The activity to be administered to children may be calculated approximately by correcting on a weight, body surface area or age basis the activity to adults. For children under about one year of age, the target organ size in relation to the whole body must also be taken into consideration. The maximal activity to be used in children must not exceed 3.7 MBq.
Chromium (51Cr) EDTA Injection contains benzyl alcohol. It must not be given to premature babies or neonates.
The following methods of administration are recommended:
Single intravenous injection
Because of the complexities of the infusion technique (see below) a single injection technique is normally used. This method obviates the need for urine collection. However, it is not suitable for use with patients with oedema since in such patients equilibration of the administered chromium-51 edetate between the plasma and interstitial fluid may take up to 12 hours.
The single injection plasma clearance is calculated from the injected amount of chromium-51 edetate and the decrease of activity in plasma samples as a function of time. A number of different methods are available for analysis of the plasma disappearance curve, one of which is presented below.
A single intravenous administration of 3.7 MBq of chromium-51 edetate is given. Venous samples are taken at appropriate intervals (for example, two, three, and four hours after administration) with another at 24 hours if renal failure is suspected. The venous samples are spun and the plasma separated and counted, together with an aliquot of the given dose. The net plasma activities are then expressed in terms of fractional dose and plotted against time on a log-linear plot. A regression line is then fitted to the data and the line extrapolated back to the ordinate axis. The turnover rate k is determined from the slope of the line. The apparent distribution volume of the tracer V is obtained by dividing the count rate due to the administered dose by the plasma concentration given by the intercept on the ordinate axis. The plasma clearance C is then given by:
C = kV
In order to correlate the chromium-51 edetate values with standard inulin clearance values, a correction factor may be applied to the final result if this is required. Continuous intravenous infusion
A priming administration of 1.85 MBq is given intravenously followed by the infusion of a solution containing 37 kBq/ml at a rate of 0.5 ml/minute. After about 40 minutes, the plasma concentration becomes constant. A urine collection lasting about 15 minutes is then started and a venous sample taken at the mid-time. This process is repeated with rapid separation and counting of the plasma radioactivity until constant plasma activity is observed in two successive samples. The values of the urine and the plasma concentrations and the urine flow are then substituted into the equation:
C = UV P
(where C = vol. of plasma cleared per unit time, U = urine concentration, V = urinary flow, P = plasma concentration)

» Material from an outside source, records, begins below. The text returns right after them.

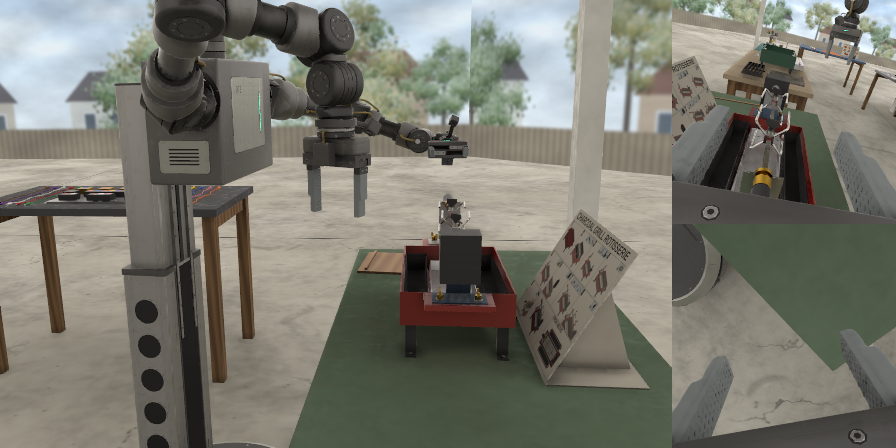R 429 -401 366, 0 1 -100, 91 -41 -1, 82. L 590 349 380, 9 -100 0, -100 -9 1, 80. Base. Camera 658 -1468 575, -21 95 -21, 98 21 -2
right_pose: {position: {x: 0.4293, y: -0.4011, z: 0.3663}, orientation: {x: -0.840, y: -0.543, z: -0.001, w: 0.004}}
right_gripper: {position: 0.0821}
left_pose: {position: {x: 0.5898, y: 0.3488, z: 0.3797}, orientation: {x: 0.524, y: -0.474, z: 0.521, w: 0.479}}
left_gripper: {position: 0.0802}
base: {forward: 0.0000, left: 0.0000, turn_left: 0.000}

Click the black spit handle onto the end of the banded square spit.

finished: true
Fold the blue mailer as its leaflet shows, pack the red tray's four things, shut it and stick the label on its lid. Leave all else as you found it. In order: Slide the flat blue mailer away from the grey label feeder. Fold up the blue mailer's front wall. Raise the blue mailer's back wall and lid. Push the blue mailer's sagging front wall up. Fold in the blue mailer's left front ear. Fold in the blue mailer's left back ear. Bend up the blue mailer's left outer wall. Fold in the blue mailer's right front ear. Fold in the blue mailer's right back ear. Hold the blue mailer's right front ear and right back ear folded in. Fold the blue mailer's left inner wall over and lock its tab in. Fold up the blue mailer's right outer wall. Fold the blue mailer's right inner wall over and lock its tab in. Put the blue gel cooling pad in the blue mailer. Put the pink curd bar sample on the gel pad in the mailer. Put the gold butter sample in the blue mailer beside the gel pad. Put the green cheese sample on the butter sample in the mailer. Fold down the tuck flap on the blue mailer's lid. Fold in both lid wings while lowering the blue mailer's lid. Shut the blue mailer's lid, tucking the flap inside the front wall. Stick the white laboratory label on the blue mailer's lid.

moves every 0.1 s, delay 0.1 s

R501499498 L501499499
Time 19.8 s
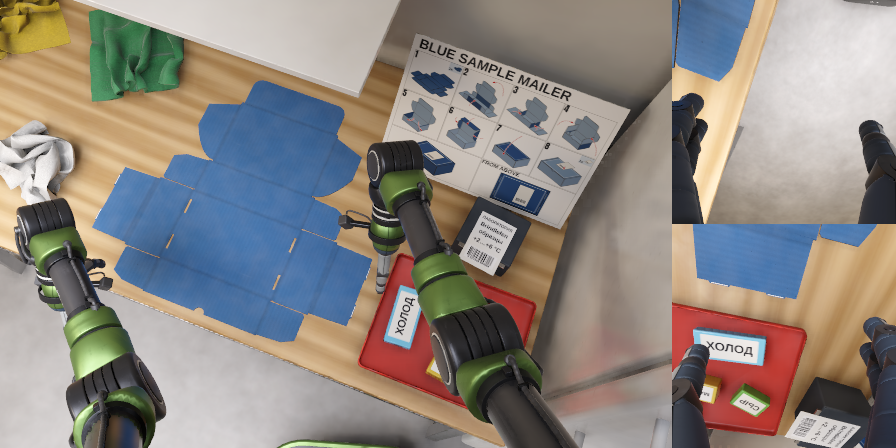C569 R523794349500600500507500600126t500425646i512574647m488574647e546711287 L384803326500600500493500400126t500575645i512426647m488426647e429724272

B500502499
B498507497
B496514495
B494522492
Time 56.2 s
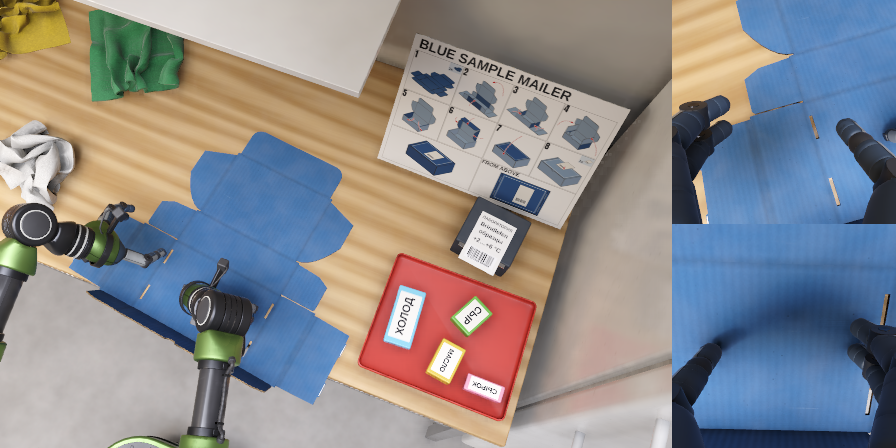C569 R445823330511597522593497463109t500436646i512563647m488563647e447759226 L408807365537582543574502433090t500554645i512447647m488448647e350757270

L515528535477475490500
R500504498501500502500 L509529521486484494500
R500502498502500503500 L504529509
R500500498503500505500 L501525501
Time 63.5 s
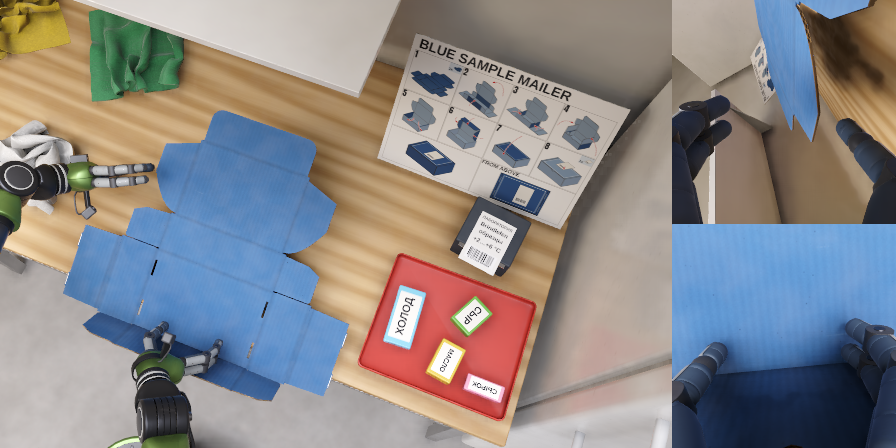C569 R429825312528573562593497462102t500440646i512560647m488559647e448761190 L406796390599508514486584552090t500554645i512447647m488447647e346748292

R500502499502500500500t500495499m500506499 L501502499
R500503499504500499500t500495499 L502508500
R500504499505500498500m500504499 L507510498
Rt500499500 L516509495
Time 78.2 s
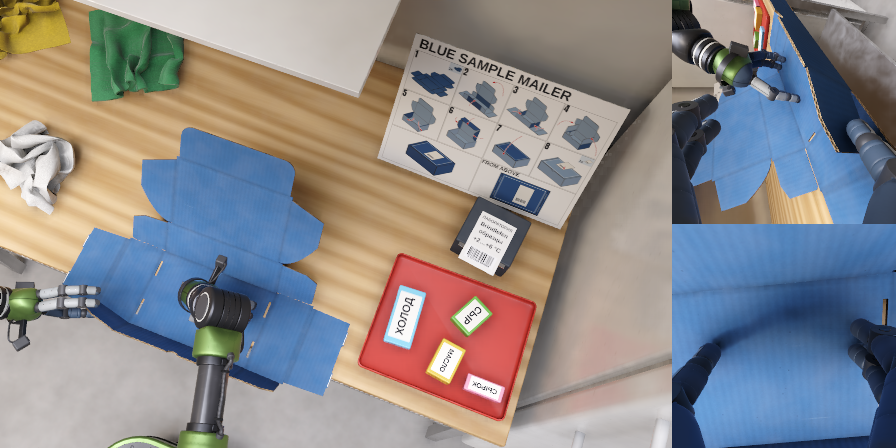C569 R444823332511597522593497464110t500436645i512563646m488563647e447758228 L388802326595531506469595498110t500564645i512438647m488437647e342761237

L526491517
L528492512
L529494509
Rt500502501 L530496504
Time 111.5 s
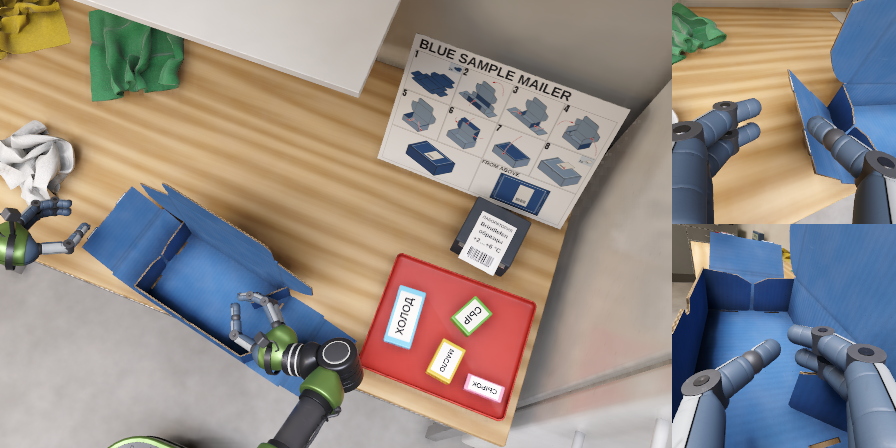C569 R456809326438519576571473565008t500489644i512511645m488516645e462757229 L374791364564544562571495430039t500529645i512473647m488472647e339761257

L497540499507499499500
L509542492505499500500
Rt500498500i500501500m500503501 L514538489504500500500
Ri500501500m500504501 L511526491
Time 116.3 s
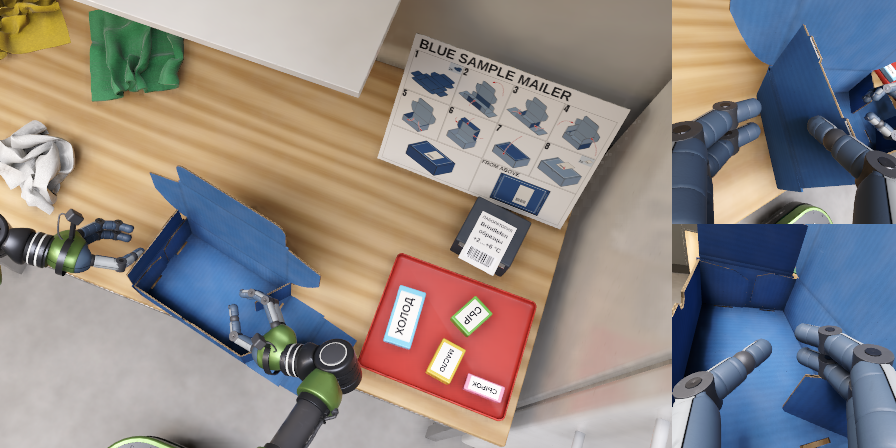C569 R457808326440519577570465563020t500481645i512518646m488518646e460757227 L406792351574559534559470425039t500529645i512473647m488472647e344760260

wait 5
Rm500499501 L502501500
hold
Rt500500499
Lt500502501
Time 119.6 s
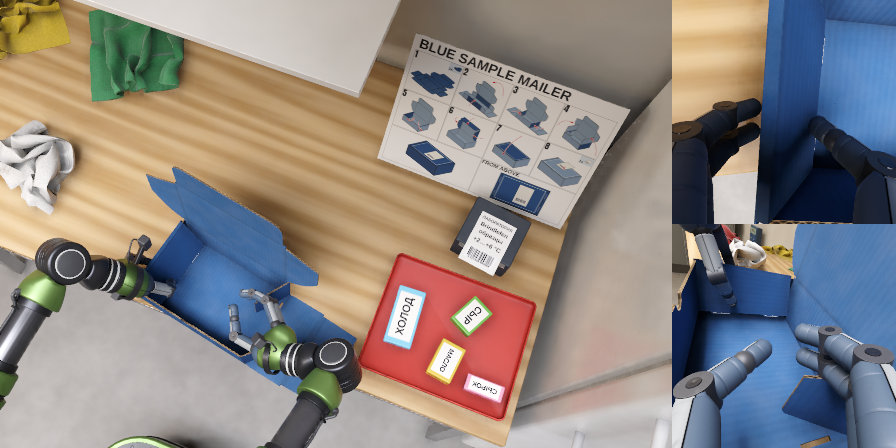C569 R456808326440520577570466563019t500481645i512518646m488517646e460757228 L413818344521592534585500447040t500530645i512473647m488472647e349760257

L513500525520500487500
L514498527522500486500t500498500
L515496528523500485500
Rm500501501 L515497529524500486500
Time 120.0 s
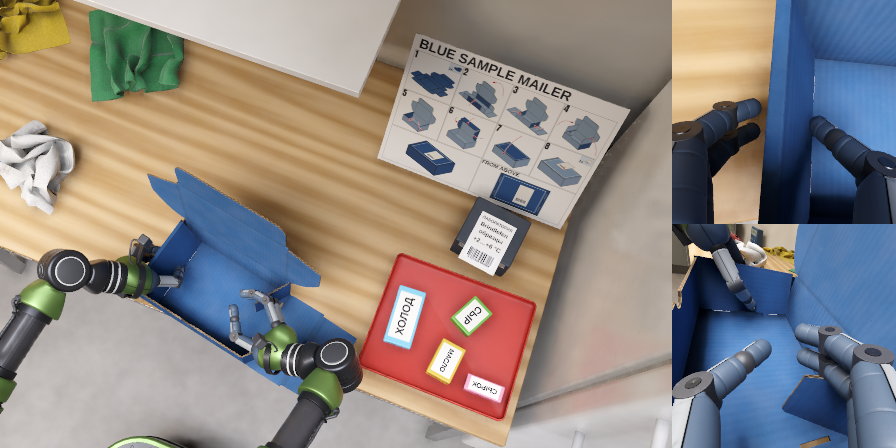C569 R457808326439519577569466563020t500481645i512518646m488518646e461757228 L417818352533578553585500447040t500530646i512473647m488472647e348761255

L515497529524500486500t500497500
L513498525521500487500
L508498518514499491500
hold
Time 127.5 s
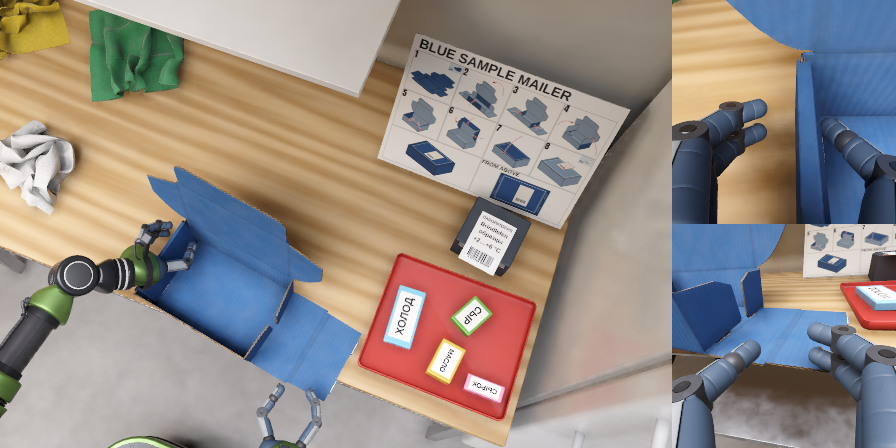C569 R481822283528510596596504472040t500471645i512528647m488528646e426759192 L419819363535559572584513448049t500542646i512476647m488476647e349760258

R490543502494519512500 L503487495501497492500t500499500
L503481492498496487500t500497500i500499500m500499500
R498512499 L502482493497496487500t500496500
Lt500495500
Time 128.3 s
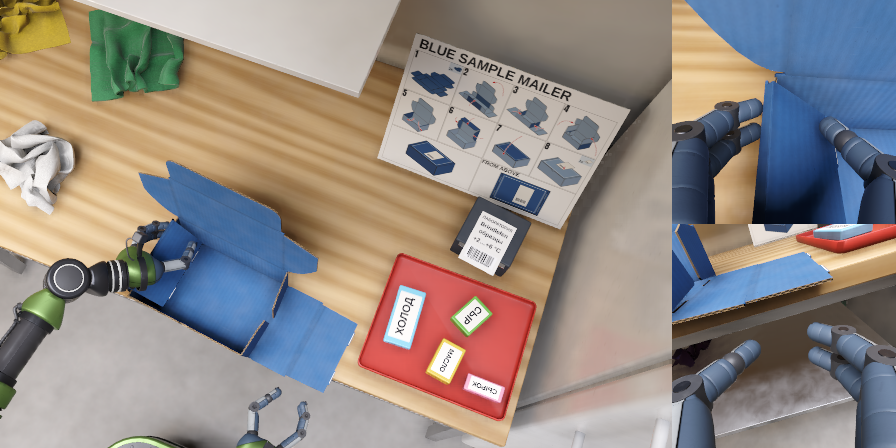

to give the clearance. When the urinary flow is low, it may be necessary to catheterise the bladder in order to remove the whole of the urine sample for a particular time period.
Alternative methods for determining glomerular filtration rate (GFR) using chromium-51 edetate may be used in certain centres.
4.3. Contraindications
Hypersensitivity to the active substance or to any of the excipients. Must not be given to premature babies or neonates.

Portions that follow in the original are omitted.